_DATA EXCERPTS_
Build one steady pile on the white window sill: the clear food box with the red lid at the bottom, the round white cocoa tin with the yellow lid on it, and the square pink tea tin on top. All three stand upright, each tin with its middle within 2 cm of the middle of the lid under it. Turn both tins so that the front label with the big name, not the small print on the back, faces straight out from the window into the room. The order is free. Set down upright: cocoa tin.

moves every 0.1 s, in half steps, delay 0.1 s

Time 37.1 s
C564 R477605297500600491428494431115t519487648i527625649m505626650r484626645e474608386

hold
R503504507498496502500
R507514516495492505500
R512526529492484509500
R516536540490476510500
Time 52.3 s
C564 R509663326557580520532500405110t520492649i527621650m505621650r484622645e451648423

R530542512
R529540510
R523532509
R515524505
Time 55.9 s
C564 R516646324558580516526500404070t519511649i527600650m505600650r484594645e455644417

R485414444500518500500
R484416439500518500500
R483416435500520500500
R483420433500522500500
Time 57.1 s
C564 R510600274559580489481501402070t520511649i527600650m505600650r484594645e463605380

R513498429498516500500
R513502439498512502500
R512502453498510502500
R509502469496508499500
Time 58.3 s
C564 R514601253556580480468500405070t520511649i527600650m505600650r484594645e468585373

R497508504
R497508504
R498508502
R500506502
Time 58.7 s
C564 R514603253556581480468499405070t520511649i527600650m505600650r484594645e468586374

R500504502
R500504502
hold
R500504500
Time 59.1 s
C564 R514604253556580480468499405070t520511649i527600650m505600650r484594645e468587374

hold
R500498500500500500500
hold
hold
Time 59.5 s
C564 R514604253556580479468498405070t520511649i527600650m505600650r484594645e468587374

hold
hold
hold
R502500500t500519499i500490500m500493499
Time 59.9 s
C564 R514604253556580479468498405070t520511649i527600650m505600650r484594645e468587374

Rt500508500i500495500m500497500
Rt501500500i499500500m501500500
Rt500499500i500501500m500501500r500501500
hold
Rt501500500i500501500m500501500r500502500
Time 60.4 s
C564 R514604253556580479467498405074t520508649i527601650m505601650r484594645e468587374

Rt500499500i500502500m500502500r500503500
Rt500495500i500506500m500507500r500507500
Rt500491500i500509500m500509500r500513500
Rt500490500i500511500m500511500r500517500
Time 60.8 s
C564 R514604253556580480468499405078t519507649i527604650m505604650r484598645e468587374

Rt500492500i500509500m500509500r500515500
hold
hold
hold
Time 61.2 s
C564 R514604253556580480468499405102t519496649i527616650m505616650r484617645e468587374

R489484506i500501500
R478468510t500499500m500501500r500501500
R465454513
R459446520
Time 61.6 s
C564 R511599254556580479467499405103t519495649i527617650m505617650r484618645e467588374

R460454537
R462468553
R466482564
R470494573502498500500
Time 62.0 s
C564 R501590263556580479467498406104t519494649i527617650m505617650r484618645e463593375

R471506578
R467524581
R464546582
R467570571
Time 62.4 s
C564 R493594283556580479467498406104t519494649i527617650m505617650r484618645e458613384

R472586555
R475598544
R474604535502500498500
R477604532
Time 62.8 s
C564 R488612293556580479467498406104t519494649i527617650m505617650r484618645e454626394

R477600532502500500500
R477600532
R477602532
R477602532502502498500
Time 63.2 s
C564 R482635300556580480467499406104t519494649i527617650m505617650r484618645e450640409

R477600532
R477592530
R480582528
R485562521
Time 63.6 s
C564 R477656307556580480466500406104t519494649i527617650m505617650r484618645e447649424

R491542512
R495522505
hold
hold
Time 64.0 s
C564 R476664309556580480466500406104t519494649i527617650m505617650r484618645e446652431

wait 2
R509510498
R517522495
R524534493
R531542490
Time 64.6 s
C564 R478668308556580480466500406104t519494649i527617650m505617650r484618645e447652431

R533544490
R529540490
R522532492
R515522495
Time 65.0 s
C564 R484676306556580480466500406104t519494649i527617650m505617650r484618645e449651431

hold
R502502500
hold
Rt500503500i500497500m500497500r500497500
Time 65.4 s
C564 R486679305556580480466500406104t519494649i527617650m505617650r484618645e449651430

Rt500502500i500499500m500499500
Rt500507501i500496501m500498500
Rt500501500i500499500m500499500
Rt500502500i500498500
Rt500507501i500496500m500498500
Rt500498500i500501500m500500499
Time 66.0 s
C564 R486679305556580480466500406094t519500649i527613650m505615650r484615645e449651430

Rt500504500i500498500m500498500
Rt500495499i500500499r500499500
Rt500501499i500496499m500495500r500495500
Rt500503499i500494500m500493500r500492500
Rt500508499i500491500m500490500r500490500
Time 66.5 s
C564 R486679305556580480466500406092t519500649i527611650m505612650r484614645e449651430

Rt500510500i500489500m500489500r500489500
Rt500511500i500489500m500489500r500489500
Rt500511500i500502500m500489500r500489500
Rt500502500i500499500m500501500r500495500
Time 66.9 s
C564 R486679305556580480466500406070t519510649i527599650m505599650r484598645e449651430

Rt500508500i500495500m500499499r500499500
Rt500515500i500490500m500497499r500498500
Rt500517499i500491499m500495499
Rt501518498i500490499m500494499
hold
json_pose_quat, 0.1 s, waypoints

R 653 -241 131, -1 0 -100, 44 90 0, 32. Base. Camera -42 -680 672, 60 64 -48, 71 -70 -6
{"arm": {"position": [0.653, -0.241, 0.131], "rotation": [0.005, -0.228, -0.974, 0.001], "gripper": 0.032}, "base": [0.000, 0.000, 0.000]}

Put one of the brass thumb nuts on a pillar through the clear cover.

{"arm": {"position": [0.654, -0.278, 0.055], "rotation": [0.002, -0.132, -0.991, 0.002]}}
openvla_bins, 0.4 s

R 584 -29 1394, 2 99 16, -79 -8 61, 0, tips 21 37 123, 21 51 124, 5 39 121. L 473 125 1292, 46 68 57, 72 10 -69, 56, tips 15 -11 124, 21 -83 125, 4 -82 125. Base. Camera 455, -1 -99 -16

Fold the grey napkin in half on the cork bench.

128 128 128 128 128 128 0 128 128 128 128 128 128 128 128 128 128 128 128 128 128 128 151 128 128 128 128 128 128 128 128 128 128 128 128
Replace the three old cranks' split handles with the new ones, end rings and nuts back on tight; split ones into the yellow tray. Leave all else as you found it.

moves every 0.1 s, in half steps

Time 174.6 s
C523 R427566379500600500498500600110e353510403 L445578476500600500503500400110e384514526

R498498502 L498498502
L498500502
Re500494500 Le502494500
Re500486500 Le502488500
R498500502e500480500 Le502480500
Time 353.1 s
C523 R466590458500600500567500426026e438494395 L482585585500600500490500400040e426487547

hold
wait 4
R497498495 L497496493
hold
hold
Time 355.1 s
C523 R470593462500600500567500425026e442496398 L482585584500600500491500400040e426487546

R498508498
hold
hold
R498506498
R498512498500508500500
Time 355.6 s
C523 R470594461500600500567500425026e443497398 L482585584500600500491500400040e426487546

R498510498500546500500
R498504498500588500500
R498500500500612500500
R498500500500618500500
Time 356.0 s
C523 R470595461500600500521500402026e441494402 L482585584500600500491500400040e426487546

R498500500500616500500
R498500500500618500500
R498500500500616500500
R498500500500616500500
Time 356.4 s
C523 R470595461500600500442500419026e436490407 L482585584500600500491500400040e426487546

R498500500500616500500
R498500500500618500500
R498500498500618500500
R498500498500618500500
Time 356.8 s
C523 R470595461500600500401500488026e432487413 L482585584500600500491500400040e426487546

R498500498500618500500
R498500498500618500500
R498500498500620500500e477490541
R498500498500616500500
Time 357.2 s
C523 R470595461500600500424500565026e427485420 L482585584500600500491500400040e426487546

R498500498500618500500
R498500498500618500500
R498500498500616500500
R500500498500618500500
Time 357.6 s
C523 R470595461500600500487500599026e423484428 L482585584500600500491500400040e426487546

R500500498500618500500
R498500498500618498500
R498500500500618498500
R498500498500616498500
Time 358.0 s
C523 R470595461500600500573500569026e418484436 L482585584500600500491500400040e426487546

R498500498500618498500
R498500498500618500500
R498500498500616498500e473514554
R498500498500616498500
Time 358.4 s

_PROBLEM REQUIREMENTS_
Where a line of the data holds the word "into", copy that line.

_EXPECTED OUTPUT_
Build one steady pile on the white window sill: the clear food box with the red lid at the bottom, the round white cocoa tin with the yellow lid on it, and the square pink tea tin on top. All three stand upright, each tin with its middle within 2 cm of the middle of the lid under it. Turn both tins so that the front label with the big name, not the small print on the back, faces straight out from the window into the room. The order is free. Set down upright: cocoa tin.
Replace the three old cranks' split handles with the new ones, end rings and nuts back on tight; split ones into the yellow tray. Leave all else as you found it.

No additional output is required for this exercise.